It’s the last day of 2018 and most of us are busy making new year resolutions- giving a hard look at ourselves and deciding what to do to improve our lives (or let’s be honest, just improve a few months). Back in the year 1955, Marilyn Monroe, who was already a rising star, wrote a detailed new year resolution to improve her life and craft. Monroe, who was a 29-year-old start at the time, had performed in the movies like Gentlemen Prefer Blondes and How to Marry a Millionaire.
Monroe was just considered as a Hollywood sex symbol at that time. But as Vanity Fair worded it, Marilyn Monroe’s resolutions from 1955 will put yours to shame. In the same year, she was accepted into Lee Strasberg’s prestigious acting studio.

Here is a transcription of the resolutions Monroe wrote herself that year:
Must make effort to do.

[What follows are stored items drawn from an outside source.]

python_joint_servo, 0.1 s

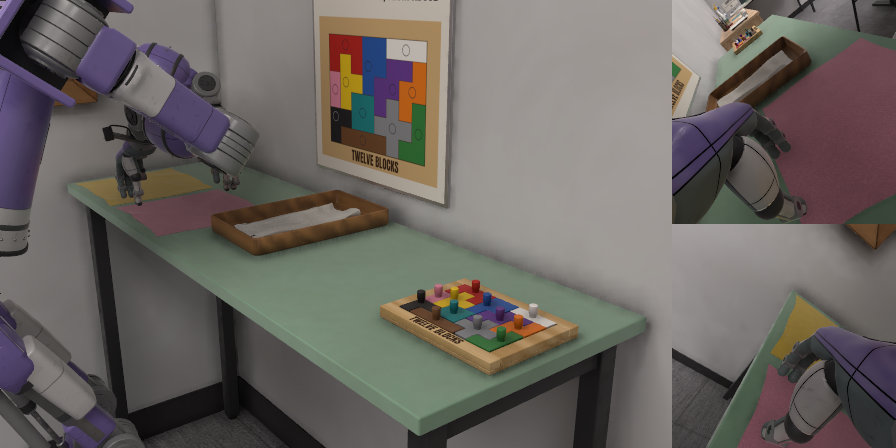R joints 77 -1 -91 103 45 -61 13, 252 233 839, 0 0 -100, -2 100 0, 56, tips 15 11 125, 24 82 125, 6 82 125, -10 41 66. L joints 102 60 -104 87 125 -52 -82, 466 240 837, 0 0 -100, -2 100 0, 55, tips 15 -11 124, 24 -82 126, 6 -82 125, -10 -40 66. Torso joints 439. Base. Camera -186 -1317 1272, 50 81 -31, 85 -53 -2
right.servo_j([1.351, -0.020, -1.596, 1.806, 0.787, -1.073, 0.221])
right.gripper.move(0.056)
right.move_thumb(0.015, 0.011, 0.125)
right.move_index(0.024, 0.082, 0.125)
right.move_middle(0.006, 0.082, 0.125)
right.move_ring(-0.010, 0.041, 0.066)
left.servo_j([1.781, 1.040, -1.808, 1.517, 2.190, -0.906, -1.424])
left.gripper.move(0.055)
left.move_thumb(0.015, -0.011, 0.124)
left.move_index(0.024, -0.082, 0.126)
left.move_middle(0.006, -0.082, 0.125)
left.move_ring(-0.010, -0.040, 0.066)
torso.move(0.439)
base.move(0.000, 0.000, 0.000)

Must have the discipline to do the following:
z – go to class – my own always – without fail
x – go as often as possible to observe Strassberg’s other private classes
g – never miss actor’s studio sessions
v – work whenever possible – on class assignments – and alwayskeep working on the acting exercises
u – start attending Clurman lectures – also Lee Strassberg’s directors lectures at theater wing – enquire about both
l – keep looking around me – only much more so – observing – but not only myself but others and everything – take things (it) for what they (it’s) are worth
y – must make strong effort to work on current problems and phobias that out of my past has arisen – making much much much more more more more more effort in my analisis. And be there always on time – no excuses for being ever late.

w – if possible – take at least one class at university – in literature –
o – follow RCA thing through.
p – try to find someone to take dancing from – body work (creative)
t – take care of my instrument – personally & bodily (exercise)
try to enjoy myself when I can – I’ll be miserable enough as it is.
Monroe’s resolutions are not just mere set of words but the truth that we often don’t accept. The final “I’ll be miserable enough as it is” seems sad but it is the truth that we have to accept as humans that we all are miserable and vulnerable at times and it is completely fine to be.